Mercoledì 15 gennaio, Borghini Arte Contemporanea inaugura la doppia personale Thunderbolt di EPVS e David Lascaris, a cura di Giuditta Elettra Lavinia Nidiaci.
La mostra si inserisce all’interno di un percorso di ricerca, portato avanti dalla galleria nel corso del tempo, non solo sulla relazione tra luce e arte, ma anche sul rapporto tra l’uomo e l’energia. In questa occasione è la forza sprigionata dai fulmini ad essere indagata dai due artisti e dalle loro modalità di espressione completamente diverse.
EPVS vuole raccontare il fenomeno dei fulmini globulari, molto rari in natura, la cui traduzione in tedesco (che fa da eco alle origini dell’artista) dà il titolo alla sua opera: Kugelblitz. La sequenza di foto mostra queste sfere di fuoco ed energia che, durante temporali estremamente violenti, si formano improvvisamente nell’aria carica di elettricità. La scelta dei fulmini globulari non è certamente casuale perché l’artista da sempre lavora con le forme sferiche nelle loro declinazioni più varie. L’insieme dell’installazione cala l’osservatore nell’illusione di essere davanti ad un’esplosione di energia rossa e bianca.

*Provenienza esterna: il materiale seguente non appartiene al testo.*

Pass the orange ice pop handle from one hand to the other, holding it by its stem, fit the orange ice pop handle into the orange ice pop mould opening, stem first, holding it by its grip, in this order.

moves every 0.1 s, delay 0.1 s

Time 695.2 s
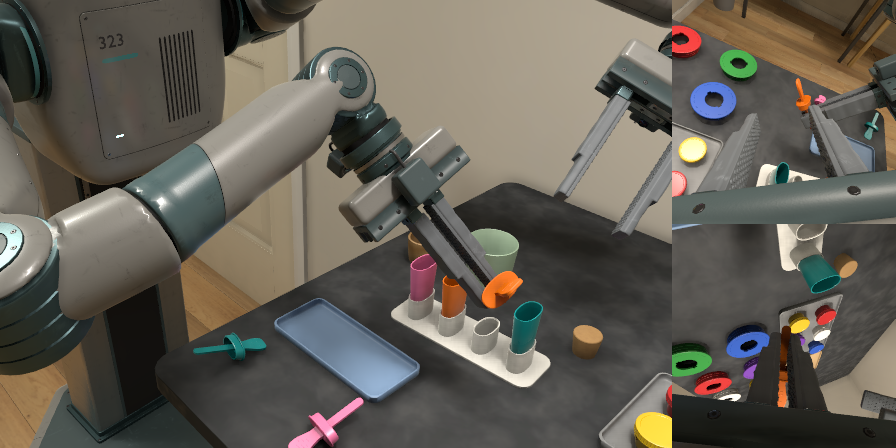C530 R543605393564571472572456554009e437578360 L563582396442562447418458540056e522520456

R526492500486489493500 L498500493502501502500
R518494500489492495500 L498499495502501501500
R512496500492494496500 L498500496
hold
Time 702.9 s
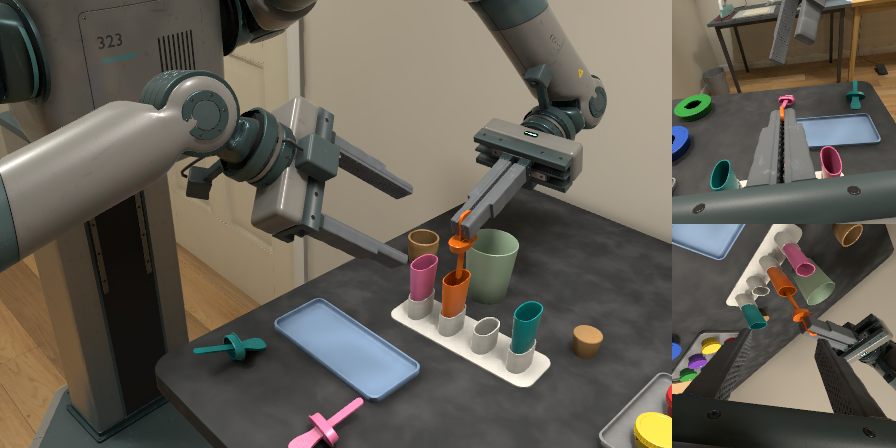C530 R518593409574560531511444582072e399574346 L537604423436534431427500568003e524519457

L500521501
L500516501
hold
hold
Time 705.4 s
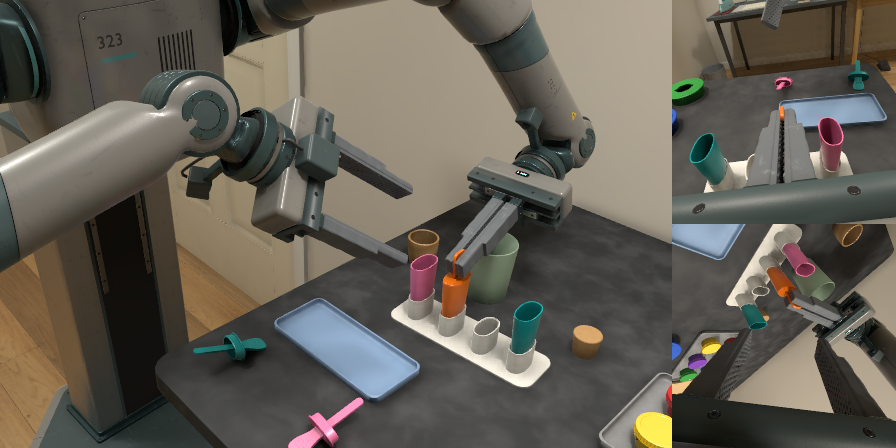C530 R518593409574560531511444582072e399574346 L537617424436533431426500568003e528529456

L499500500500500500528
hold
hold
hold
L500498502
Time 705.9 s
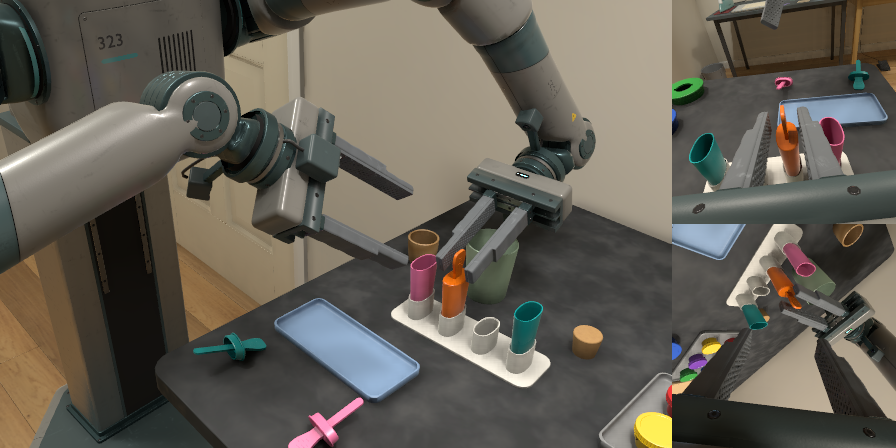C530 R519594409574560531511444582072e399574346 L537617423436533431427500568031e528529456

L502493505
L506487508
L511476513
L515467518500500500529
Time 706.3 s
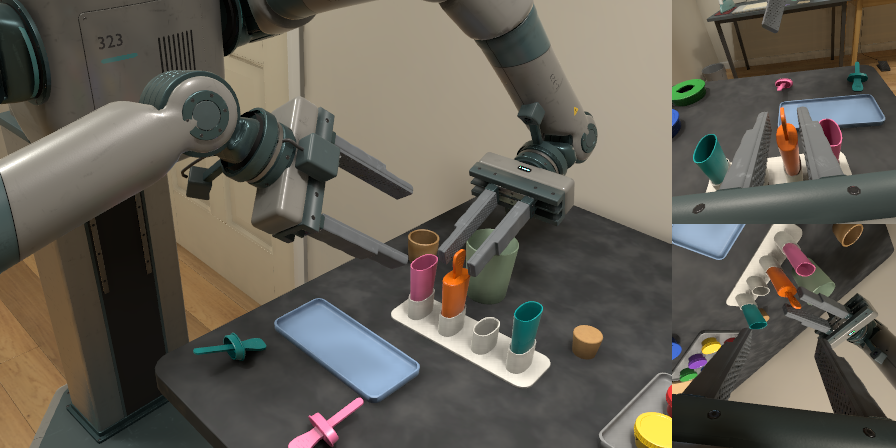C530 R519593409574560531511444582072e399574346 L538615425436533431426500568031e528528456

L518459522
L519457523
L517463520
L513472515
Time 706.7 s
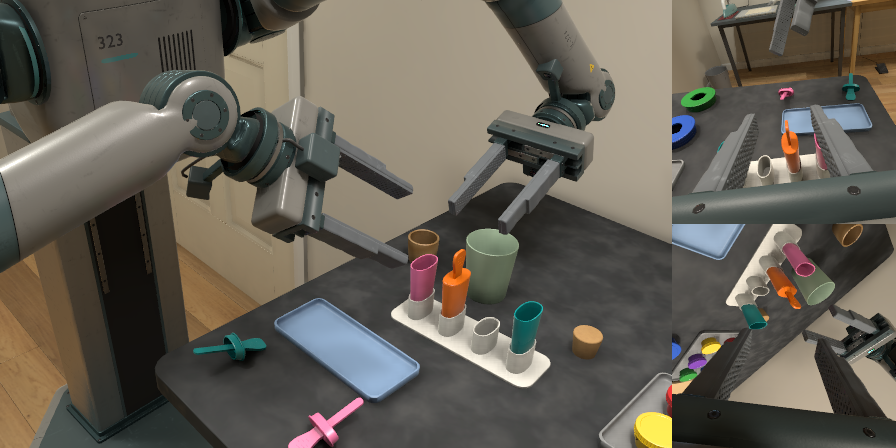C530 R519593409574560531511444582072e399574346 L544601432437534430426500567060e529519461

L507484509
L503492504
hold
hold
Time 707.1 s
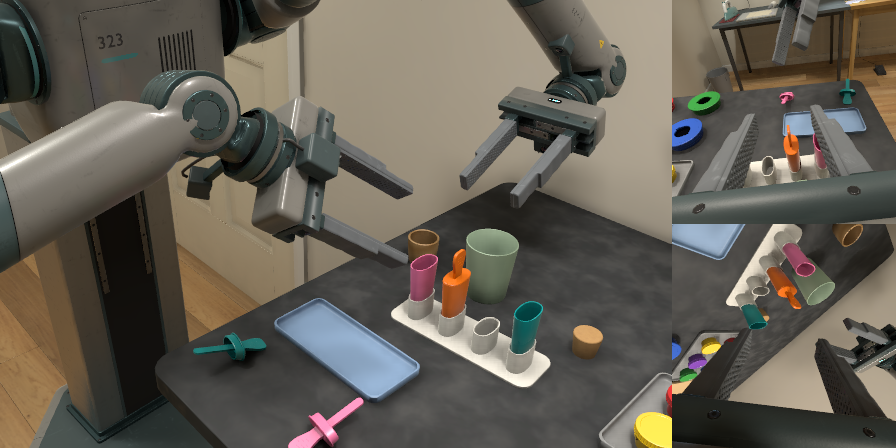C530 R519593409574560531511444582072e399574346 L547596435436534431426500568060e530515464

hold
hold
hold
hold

Il risultato, tuttavia, non è violento perché le immagini sono diafane e lievi: ci parlano sottovoce dell’attimo di paura che proviamo guardando i fulmini di un temporale; di quel fremito, quasi impercettibile, che riusciamo a controllare perché certi di essere al sicuro, ma che allo stesso tempo ci ricorda quanto l’uomo possa essere fragile nella grandezza della natura. EPVS, quindi, crea un cammino emotivo che parte da un fenomeno fisico e arriva a mostrare i timori inconsci dell’essere umano, riuscendo a trascendere il concreto e il reale.

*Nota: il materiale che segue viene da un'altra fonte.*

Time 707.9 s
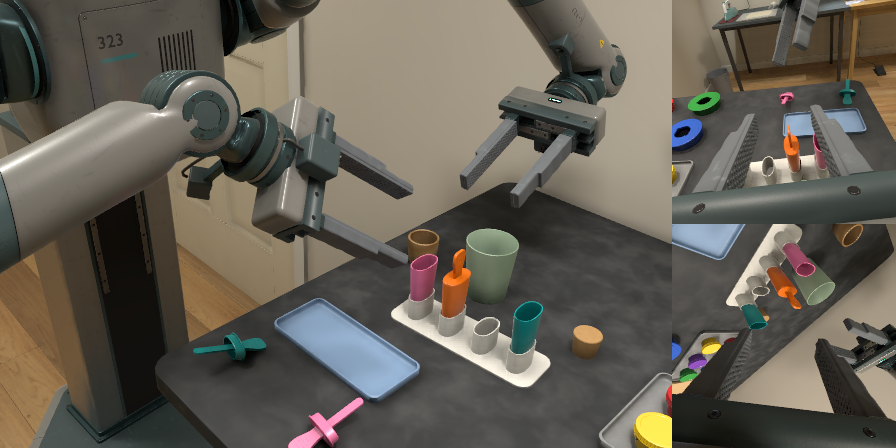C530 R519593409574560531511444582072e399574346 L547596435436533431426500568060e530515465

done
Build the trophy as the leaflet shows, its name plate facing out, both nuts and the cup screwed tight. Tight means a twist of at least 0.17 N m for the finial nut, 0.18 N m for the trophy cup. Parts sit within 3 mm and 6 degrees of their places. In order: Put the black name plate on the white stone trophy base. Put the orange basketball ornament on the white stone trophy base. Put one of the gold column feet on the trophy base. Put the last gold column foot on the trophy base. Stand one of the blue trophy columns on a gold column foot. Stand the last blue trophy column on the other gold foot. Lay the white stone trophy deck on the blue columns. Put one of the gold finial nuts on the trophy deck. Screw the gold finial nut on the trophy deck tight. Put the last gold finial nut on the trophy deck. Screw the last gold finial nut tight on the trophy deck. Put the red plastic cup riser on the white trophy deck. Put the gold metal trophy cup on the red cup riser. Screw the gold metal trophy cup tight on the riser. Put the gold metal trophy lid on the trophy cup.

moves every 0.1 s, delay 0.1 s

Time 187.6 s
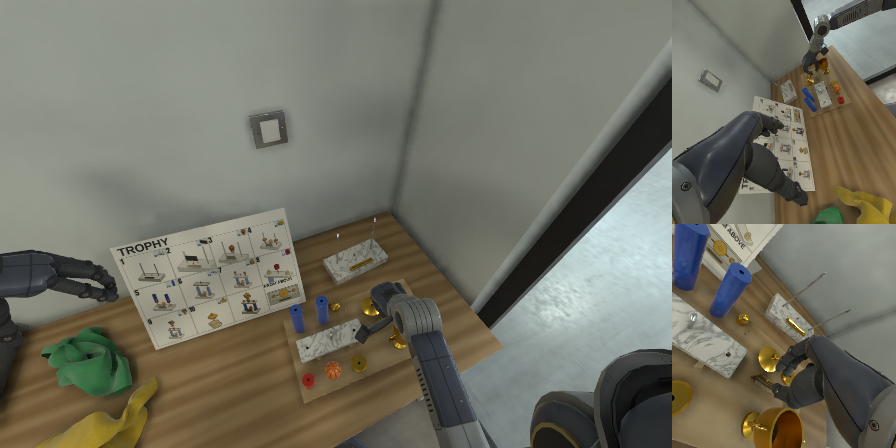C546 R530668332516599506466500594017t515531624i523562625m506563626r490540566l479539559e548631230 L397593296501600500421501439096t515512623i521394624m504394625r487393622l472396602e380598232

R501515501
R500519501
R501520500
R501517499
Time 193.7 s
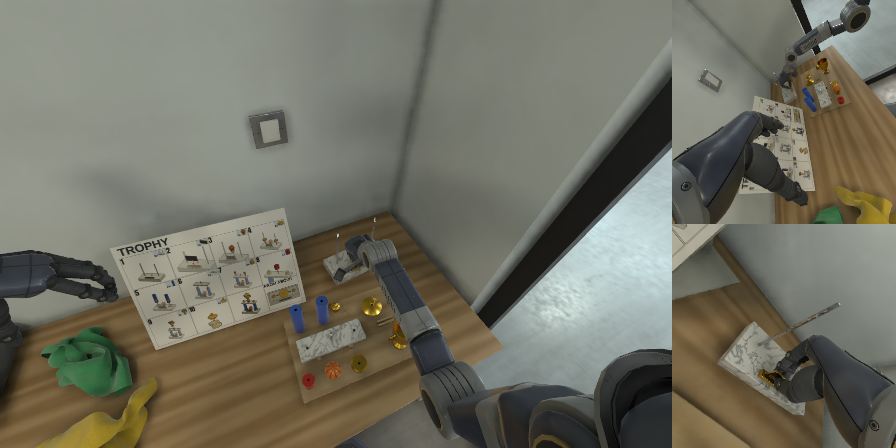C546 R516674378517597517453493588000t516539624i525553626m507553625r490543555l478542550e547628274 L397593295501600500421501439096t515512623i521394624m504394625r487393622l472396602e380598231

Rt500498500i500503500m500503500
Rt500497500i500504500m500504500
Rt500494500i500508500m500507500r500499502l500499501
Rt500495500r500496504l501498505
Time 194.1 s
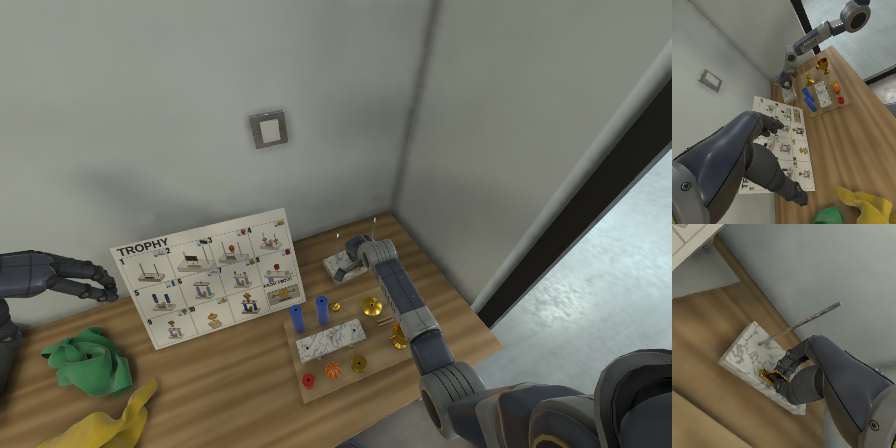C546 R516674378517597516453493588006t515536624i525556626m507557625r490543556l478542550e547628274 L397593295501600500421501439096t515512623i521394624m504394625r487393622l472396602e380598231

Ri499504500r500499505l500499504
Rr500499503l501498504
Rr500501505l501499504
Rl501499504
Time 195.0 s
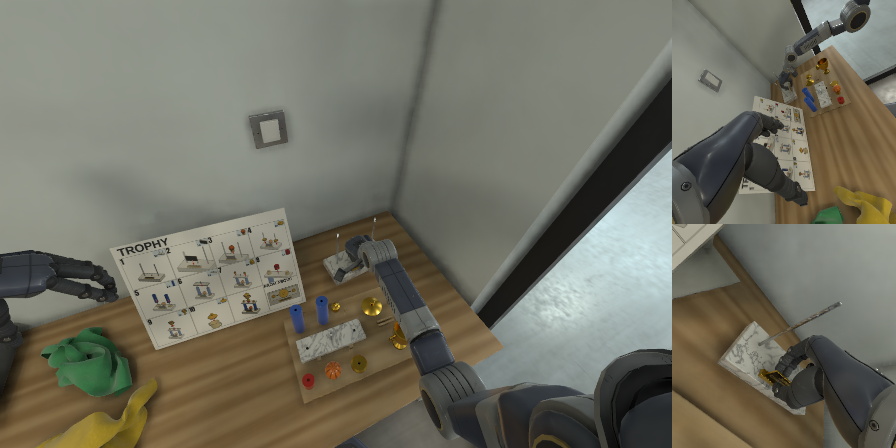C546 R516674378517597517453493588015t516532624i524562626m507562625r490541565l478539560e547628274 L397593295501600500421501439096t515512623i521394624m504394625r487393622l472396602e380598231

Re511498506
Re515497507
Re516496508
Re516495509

David Lascaris lavora in maniera diametralmente opposta indirizzando l’osservatore verso un’operazione molto più concreta: la concettualizzazione verbale del terrore di fronte alla potenza dei fulmini che viene descritta come un mistero tremendo (tremendum) e affascinante (fascinans). Il riferimento è anche al divino, tema particolarmente caro all’artista e usato dall’uomo per comprendere ciò che non poteva essere spiegato scientificamente. L’inaccessibilità al mistero ultraterreno è rievocata dall’impossibilità di riconoscere a prima vista i due aggettivi che compongono l’installazione. L’osservatore, dunque, deve prendersi il tempo necessario per cercare di interpretare e progressivamente è spinto ad allontanarsi dalla sua irrazionalità. David Lascaris crea una distanza dalle paure ataviche dell’uomo, quasi le sterilizza, costringendoci a mettere in atto il meccanismo logico del pensiero e del linguaggio: osservare, leggere, capire, rielaborare e solo alla fine ciascuno trova la libertà delle proprie emozioni di fronte all’opera.